Variable star in the constellation Crater

R Crateris is a star about 700 light years from the Earth in the constellation Crater. It is a semiregular variable star, ranging in brightness from magnitude 8.1 to 9.5 over a period of about 160 days. It is not visible to the naked-eye, but can be seen with a small telescope, or binoculars. R Crateris is a double star; the variable star and its magnitude 9.9 F8V companion are separated by 65.4 arcseconds.

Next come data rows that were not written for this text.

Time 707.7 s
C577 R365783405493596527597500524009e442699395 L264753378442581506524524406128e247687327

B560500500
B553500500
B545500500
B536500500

Friedrich August Theodor Winnecke discovered that the star is variable in 1861. In 1907 it appeared with its variable star designation, R Crateris, in Annie Jump Cannon's Second Catalog of Variable Stars. Although the period for large brightness changes in R Crateris is listed as ~160 days, in 1982 Silvia Livi and Thaisa Bergmann reported small (~0.1 magnitude) variations on timescales of less than one hour. The rapid variations seem to be more regular when the star is near maximum brightness.

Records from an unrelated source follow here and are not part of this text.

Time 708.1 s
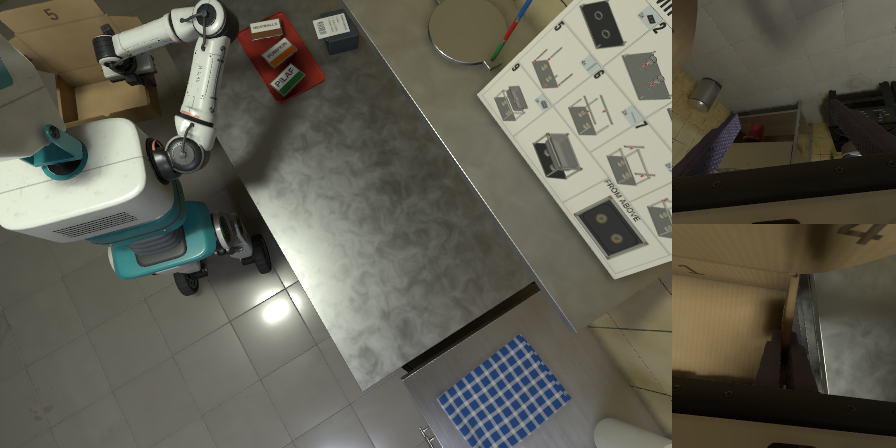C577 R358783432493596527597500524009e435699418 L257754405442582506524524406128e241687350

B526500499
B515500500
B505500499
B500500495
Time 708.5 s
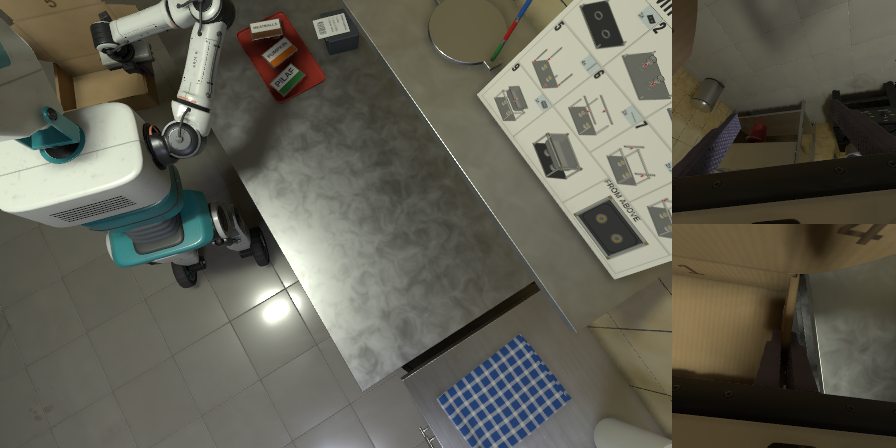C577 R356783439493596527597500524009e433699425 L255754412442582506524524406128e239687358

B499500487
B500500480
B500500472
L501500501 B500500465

R Crateris is an oxygen-rich asymptotic giant branch star, losing mass at a rate of 8×10^−7 solar masses per year via a stellar wind. At large distances from the star, the wind is expanding into space at 11.7±0.3 km/sec.

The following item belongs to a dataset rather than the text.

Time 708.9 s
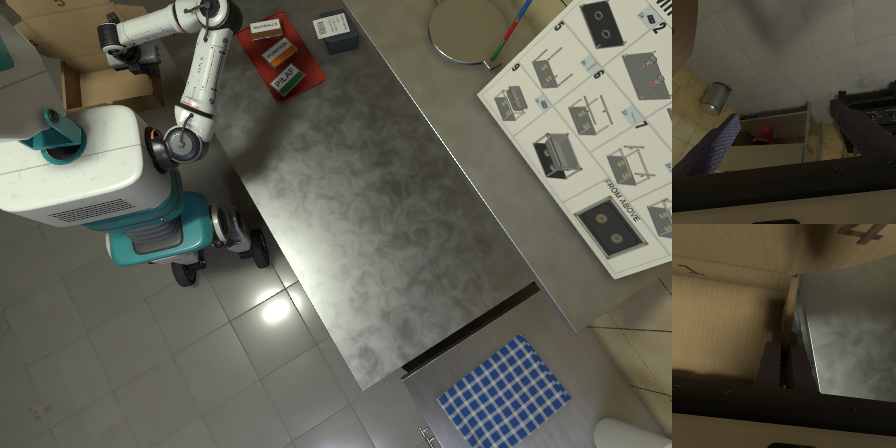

Near-infrared radiation from R Crateris was detected in the first Two-Micron Sky Survey, published in 1969. It was detected in the far-infrared by the IRAS satellite, and that emission was resolved by IRAS, showing that the star is surrounded by a large circumstellar shell containing dust. High resolution far-infrared images of R Crateris taken by the Herschel Space Observatory show that the emitting region of the shell, roughly 280 arcseconds (0.94 light year) across, consists primarily of two non-concentric arcs well separated from the star itself. The arcs are probably bowshocks formed as the dusty stellar wind collides with the interstellar medium. The total mass of the shell, including both dust and gas, is estimated to be about 6.4±2×10^−2 solar masses. Infrared imaging of the innermost (sub-arcsecond) portion of the dust shell shows a bipolar structure.

In the early 1970s, maser emission from OH and H_{2}O was detected in R Crateris' circumstellar shell. SiO maser emission was detected in 1985. Thermal (non-maser) emission from CO was detected in 1986.

With the high angular resolution provided by Very Long Baseline Interferometry, the H_{2}O maser emission is seen to arise from small (milli-arcsecond) blobs, whose proper motions through the inner region of the circumstellar shell can be measured. These observations give additional evidence that R Crateris has developed a bipolar stellar wind.